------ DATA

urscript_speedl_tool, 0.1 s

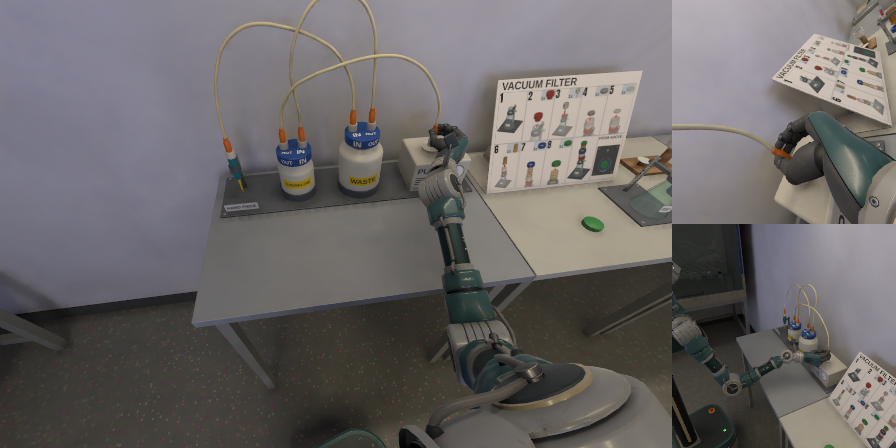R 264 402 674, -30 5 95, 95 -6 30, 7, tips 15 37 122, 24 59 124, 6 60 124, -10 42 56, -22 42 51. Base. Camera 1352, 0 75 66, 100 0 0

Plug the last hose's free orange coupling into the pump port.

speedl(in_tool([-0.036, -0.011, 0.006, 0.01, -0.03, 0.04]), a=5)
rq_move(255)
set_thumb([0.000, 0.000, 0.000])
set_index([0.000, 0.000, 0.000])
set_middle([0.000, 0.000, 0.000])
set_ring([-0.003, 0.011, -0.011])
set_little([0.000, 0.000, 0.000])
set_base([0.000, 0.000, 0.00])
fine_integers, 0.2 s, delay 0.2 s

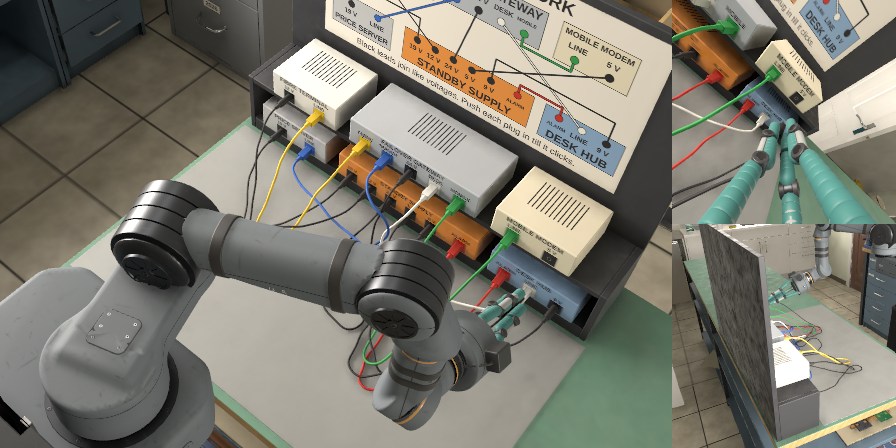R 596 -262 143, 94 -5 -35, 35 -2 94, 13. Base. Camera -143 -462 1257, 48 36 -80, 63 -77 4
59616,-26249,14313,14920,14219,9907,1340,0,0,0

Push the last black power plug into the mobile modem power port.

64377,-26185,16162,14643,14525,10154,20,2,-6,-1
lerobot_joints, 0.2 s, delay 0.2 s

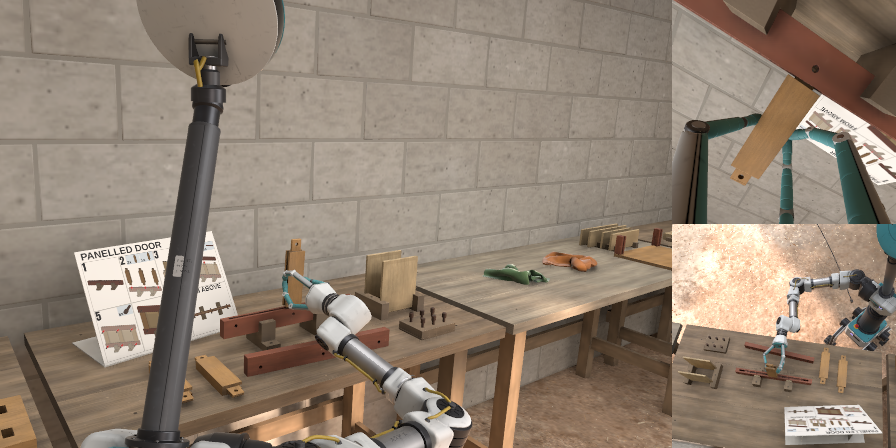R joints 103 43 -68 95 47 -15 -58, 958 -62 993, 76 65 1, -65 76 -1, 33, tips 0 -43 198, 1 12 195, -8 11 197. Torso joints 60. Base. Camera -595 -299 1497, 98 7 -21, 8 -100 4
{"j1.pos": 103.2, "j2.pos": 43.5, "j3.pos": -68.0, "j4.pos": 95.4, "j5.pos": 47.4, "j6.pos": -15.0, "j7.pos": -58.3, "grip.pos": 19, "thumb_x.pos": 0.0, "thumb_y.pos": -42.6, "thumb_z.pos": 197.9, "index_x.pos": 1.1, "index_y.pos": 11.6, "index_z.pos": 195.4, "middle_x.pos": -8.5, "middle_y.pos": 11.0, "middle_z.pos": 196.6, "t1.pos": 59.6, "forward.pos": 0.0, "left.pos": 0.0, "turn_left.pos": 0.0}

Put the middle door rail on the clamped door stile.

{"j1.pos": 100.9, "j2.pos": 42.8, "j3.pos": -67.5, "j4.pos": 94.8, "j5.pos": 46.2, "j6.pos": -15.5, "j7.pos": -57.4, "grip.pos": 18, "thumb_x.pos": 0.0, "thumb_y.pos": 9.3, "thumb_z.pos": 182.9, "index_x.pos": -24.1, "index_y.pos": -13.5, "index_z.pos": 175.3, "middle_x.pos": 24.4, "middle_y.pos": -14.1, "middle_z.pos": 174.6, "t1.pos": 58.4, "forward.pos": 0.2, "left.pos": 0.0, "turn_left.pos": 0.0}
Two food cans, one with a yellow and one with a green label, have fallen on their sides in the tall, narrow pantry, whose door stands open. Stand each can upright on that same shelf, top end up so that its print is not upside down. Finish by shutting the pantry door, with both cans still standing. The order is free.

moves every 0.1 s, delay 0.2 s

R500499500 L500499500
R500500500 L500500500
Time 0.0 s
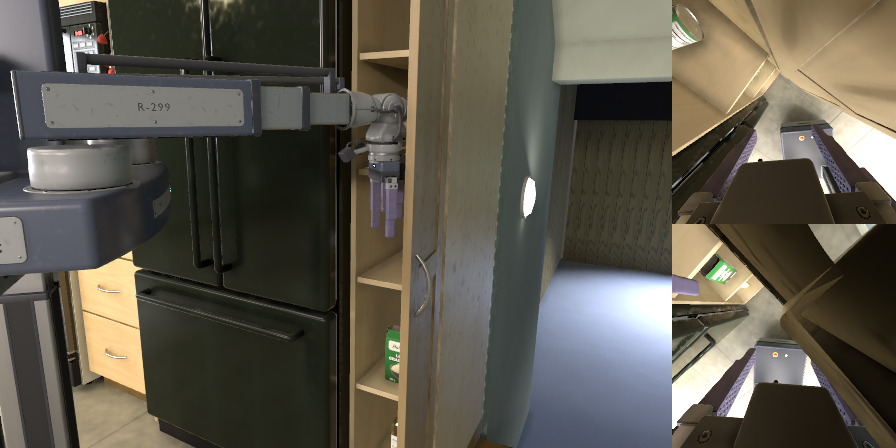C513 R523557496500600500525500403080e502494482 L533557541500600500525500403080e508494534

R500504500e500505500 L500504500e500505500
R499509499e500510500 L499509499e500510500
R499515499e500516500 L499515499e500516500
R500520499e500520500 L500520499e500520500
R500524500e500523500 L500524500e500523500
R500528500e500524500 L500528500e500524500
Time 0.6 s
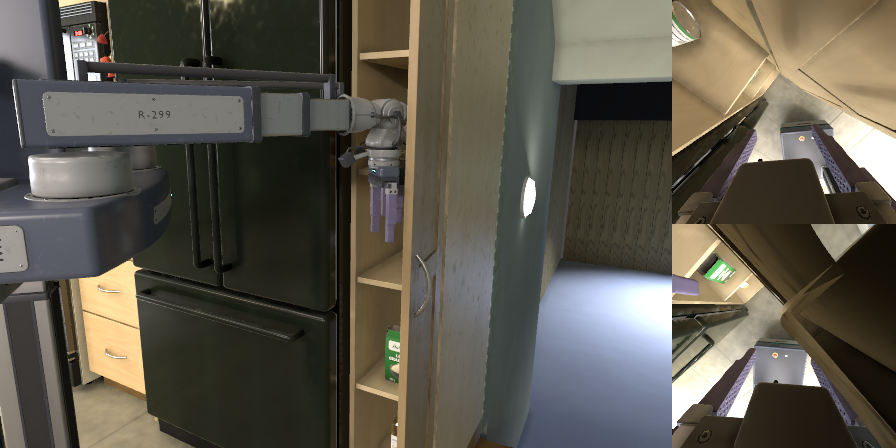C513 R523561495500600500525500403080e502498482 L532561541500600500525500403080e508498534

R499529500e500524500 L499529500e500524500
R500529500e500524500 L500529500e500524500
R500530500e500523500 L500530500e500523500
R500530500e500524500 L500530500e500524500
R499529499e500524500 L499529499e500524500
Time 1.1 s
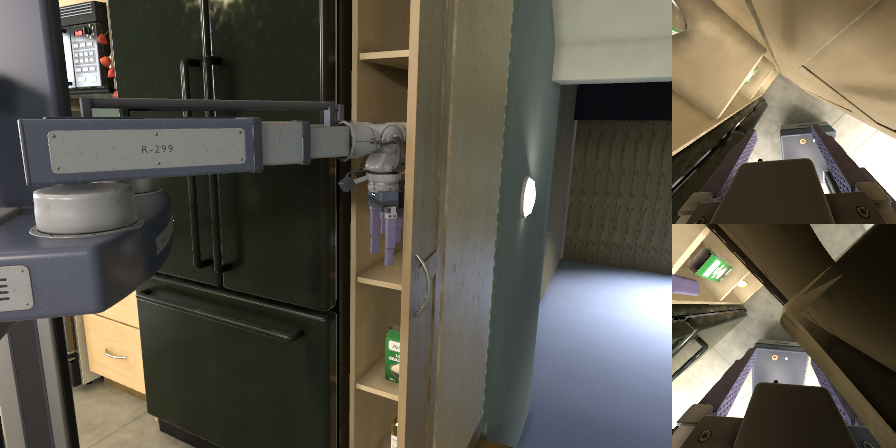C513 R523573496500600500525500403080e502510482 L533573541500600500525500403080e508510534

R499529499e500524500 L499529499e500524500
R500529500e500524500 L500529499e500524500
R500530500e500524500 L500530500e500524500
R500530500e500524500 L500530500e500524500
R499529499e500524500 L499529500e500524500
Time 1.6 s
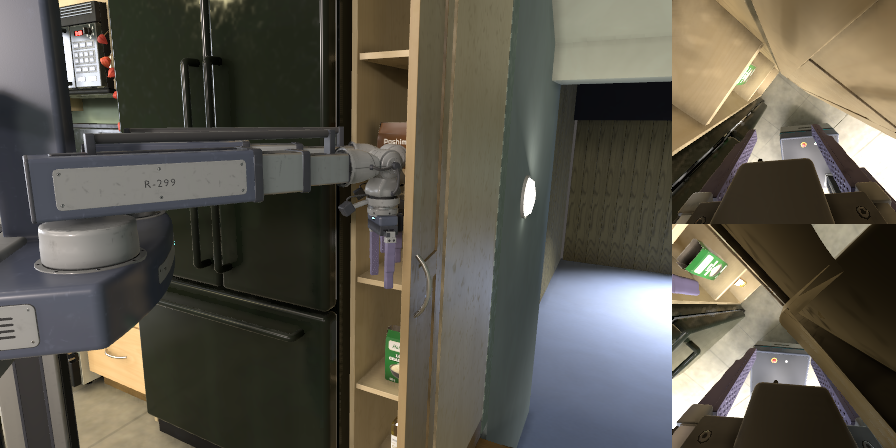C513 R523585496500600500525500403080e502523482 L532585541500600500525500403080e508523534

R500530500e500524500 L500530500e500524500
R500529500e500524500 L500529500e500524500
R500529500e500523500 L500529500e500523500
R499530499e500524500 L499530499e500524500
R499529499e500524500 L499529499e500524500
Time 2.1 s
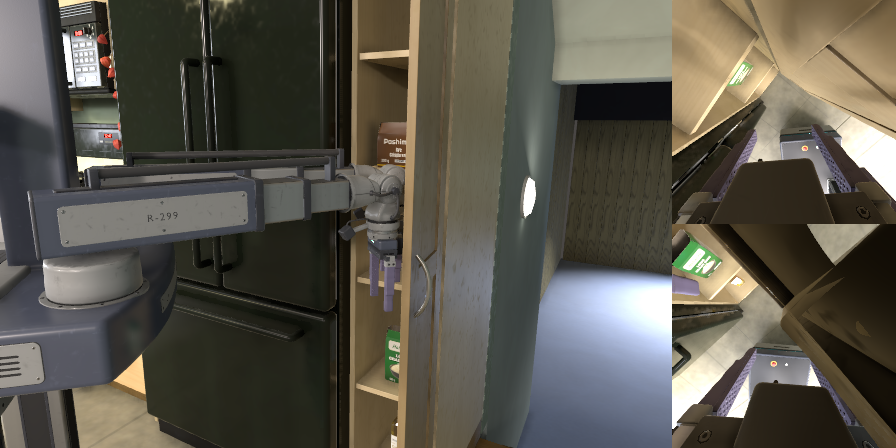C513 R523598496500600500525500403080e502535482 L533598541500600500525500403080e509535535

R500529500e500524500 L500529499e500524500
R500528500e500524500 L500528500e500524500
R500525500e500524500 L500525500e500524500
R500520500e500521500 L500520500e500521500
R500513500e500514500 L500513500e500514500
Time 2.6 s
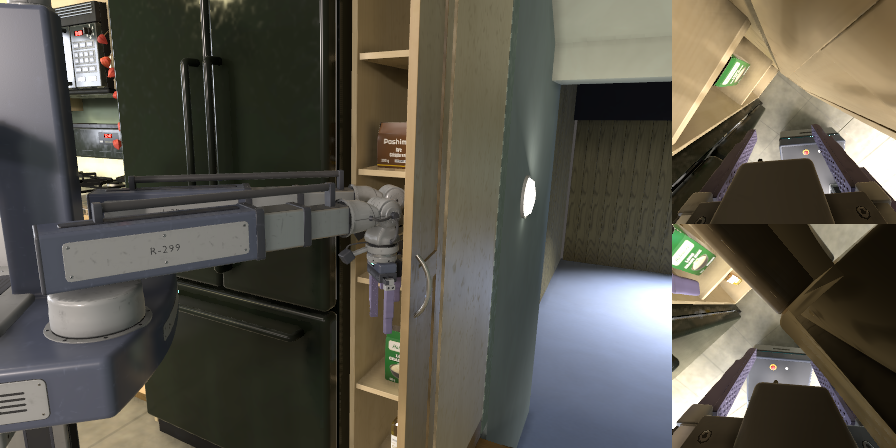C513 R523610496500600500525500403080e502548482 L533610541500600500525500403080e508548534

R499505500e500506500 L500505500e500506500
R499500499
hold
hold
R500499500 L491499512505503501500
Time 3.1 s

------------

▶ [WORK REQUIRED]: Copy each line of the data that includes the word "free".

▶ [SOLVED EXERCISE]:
Plug the last hose's free orange coupling into the pump port.
Two food cans, one with a yellow and one with a green label, have fallen on their sides in the tall, narrow pantry, whose door stands open. Stand each can upright on that same shelf, top end up so that its print is not upside down. Finish by shutting the pantry door, with both cans still standing. The order is free.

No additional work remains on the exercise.